Obwohl die Frauen des Wohltätigkeitsvereins alles daransetzten, dass es verboten wurde, einem Kind in der Öffentlichkeit die Brust zu geben, brachte es nicht ein Stadtrat über sich, das Wort »Brust« in der öffentlichen Anhörung auszusprechen. Da man das Füttern von Säuglingen jedoch kaum verbieten konnte, wurde der Antrag fallen lassen.

KAPITEL 7

An dem Tag, an dem Adam endgültig die Nachfolge des alten Doktors antrat, erbte er auch dessen efeuumrankte Praxis aus rotem Backstein, seine Patienten, seine Krankenschwester und die Usambaraveilchen seiner Krankenschwester. Adam hatte ein Problem mit Veilchen.

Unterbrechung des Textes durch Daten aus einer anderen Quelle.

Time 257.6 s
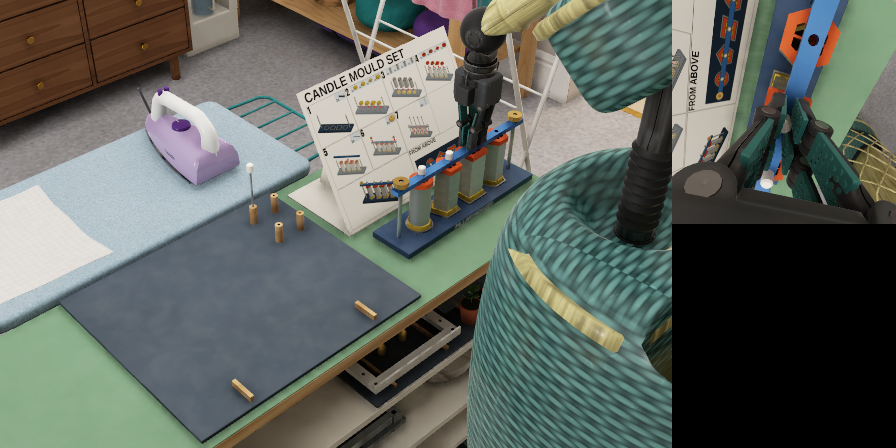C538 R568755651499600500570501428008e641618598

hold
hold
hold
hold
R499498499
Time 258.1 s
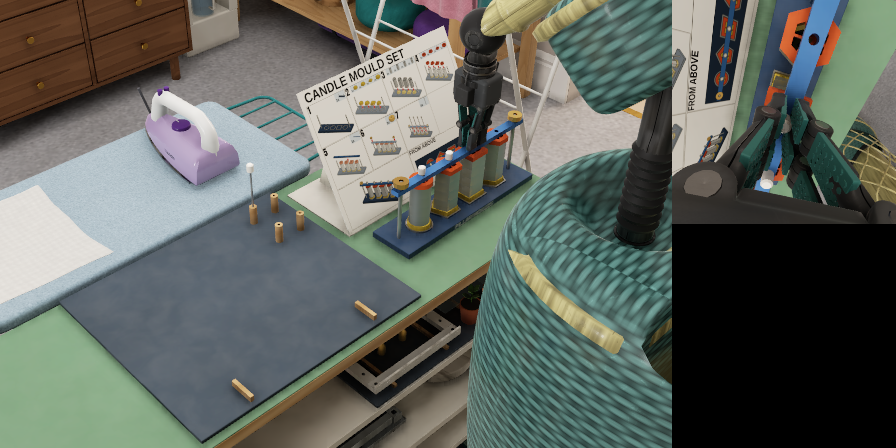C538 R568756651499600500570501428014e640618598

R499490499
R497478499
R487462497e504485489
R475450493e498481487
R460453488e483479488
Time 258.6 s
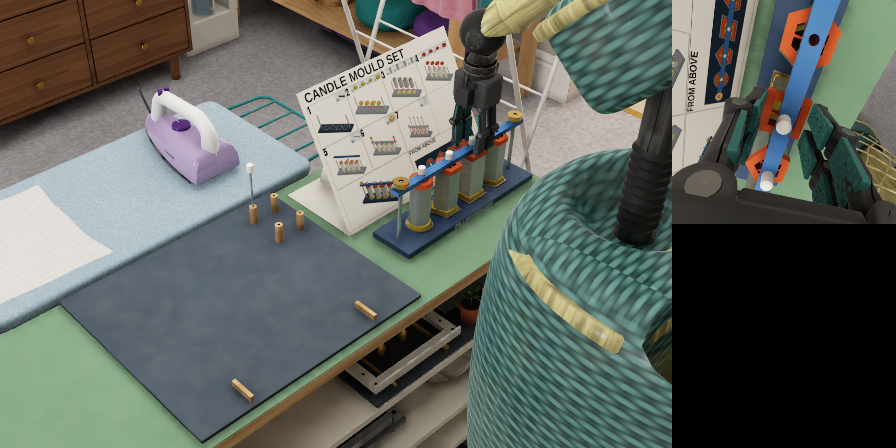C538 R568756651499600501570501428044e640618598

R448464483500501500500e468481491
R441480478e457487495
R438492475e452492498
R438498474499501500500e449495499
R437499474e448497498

Es gab kein Fensterbrett in den sonst recht spartanisch eingerichteten Praxisräumen, auf denen nicht diese niedrigen, kleinen Blumen wucherten. Weiße Veilchen zierten das Fenster im Behandlungszimmer, und lilafarbene Blüten starrten Adam an, wenn er vor der Toilettenschüssel stand.

Adam sah sich nun mal als Arzt, dessen Räume eine geschmackvolle Palme oder ein feinblättriger Philodendron zierten. Usambaraveilchen waren einfach nicht mit seinem Selbstbild zu vereinbaren. Sie passten einfach nicht zu ihm.

»Und außerdem schmutzen sie«, bemerkte er missbilligend und mit Blick auf die abgestorbenen Blüten auf dem Fußboden und auf die Wasserränder auf den Fensterbrettern.

»Alles, was lebt, macht Dreck«, erwiderte Schwester Marshal tadelnd.

Schwester Marshal war lange Zeit Schulkrankenschwester gewesen, aber diese Arbeit hatte sie zu wenig gefordert. Sie war für die Front geboren. Ein Tag ohne Blut war eine Vergeudung ihrer Talente.

Schwester Marshal führte die Praxis wie ein Feldlazarett. Im Wartezimmer standen vier unbequeme Stühle und ein Spucknapf aus Messing. An den rau verputzten Wänden hing nicht ein Bild, und als einzige Zeitschrift lag der Farmer-Almanach aus. Ihr Wartezimmer war nicht dafür gedacht, dass es sich die wartenden Patienten hier gemütlich machten.

Schwester Marshals einzige Leidenschaft neben der Medizin galt ihren Usambaraveilchen, die sie mit überraschender Zärtlichkeit pflegte, jeden Wildwuchs sofort entfernte und sie regelmäßig wie ein Uhrwerk düngte.

In Adams Augen waren Veilchen ein Ausbund an Spießbürgerlichkeit. Jedes Mittelklassehaus in Leaper's Fork hatte einen solchen Blumentopf auf dem Küchenfenster. Adam konnte sich nicht überwinden, sich an die Pflanzen zu gewöhnen, andererseits fehlte ihm der Mut, Schwester Marshal anzuweisen, die Veilchen aus dem Haus zu entfernen.

So blieb ihm keine andere Wahl, als die verhassten Gewächse umzubringen.

Jeden Freitagnachmittag füllte Schwester Marshal zwei große Einmachgläser mit Leitungswasser und Pflanzendünger und stellte sie auf die Küchentheke, damit sich der Inhalt über das Wochenende setzte. Jeden Freitagabend, kaum dass Schwester Marshal gegangen war, schüttete Dr. Montgomery Gift in das Wasser.